No-regret incentive-compatible online learning under exact truthfulness with non-myopic experts
Komiyama, Junpei, Mehta, Nishant A., Mortazavi, Ali
We study an online forecasting setting in which, over $T$ rounds, $N$ strategic experts each report a forecast to a mechanism, the mechanism selects one forecast, and then the outcome is revealed. In any given round, each expert has a belief about the outcome, but the expert wishes to select its report so as to maximize the total number of times it is selected. The goal of the mechanism is to obtain low belief regret: the difference between its cumulative loss (based on its selected forecasts) and the cumulative loss of the best expert in hindsight (as measured by the experts' beliefs). We consider exactly truthful mechanisms for non-myopic experts, meaning that truthfully reporting its belief strictly maximizes the expert's subjective probability of being selected in any future round. Even in the full-information setting, it is an open problem to obtain the first no-regret exactly truthful mechanism in this setting. We develop the first no-regret mechanism for this setting via an online extension of the Independent-Event Lotteries Forecasting Competition Mechanism (I-ELF).

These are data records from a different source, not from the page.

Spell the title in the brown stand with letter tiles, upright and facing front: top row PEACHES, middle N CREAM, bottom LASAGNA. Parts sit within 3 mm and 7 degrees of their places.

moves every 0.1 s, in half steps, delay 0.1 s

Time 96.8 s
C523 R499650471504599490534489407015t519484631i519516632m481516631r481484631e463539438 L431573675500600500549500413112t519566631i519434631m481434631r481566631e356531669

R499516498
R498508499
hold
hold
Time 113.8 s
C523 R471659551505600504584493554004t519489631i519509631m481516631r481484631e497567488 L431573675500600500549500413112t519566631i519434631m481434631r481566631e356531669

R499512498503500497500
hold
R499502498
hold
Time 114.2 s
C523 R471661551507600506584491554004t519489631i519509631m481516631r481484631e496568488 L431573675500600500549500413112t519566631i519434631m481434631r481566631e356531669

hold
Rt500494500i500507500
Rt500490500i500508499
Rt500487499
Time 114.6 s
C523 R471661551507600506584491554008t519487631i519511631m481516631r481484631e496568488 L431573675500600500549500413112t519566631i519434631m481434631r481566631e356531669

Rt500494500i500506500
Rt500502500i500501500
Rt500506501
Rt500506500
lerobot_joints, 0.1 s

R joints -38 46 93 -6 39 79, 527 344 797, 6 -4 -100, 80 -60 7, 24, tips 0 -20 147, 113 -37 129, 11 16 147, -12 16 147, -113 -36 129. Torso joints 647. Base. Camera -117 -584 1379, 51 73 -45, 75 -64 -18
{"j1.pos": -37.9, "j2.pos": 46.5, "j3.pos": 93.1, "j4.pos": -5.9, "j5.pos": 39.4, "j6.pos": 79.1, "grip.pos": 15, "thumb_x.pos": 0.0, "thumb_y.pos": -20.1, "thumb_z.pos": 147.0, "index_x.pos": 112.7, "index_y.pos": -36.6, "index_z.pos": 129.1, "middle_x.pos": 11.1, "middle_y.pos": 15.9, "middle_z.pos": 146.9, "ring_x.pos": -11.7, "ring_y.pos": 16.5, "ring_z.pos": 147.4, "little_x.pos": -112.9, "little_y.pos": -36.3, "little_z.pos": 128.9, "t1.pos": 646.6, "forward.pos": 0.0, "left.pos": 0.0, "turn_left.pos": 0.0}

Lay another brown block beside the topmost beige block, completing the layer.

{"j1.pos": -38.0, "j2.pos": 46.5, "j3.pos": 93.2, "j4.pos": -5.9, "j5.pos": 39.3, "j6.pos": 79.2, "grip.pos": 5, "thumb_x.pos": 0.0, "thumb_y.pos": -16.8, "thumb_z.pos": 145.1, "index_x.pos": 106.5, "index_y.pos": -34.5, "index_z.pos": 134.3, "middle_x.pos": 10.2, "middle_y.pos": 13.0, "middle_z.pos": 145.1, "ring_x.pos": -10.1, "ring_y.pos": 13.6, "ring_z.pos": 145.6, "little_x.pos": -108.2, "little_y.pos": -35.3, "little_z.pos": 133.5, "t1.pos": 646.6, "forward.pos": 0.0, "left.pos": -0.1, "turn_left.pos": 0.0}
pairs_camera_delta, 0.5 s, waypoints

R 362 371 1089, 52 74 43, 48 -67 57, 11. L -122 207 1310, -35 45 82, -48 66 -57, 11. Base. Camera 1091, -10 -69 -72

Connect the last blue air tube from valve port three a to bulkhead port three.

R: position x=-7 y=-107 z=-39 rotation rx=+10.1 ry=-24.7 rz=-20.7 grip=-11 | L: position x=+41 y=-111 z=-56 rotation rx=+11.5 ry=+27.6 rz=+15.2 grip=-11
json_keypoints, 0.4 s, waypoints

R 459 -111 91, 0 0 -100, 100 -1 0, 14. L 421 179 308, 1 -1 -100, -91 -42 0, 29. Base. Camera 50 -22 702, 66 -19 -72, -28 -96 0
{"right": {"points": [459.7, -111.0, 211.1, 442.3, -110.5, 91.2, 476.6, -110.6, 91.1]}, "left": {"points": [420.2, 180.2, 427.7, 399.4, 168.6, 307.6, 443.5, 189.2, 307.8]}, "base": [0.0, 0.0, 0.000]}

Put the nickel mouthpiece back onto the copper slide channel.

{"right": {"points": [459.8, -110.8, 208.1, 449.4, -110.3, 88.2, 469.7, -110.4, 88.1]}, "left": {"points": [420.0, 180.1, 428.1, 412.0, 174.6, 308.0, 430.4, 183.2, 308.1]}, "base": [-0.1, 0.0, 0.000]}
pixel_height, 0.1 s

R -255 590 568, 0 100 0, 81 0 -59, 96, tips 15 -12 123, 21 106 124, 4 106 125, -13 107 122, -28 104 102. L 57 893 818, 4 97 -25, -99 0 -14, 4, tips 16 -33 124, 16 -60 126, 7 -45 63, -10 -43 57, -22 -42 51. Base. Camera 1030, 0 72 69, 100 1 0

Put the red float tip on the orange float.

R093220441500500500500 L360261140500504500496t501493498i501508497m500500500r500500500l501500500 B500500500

By viewing this online I-ELF as a novel instance of Follow the Perturbed Leader (FPL) with noise based on random walks with loss-dependent perturbations, we obtain $\tilde{O}(\sqrt{T N})$ regret. Our results are fueled by new tail bounds for Poisson binomial random variables that we develop. We extend our results to the bandit setting, where we give an exactly truthful mechanism obtaining $\tilde{O}(T^{2/3} N^{1/3})$ regret; this is the first no-regret result even among approximately truthful mechanisms.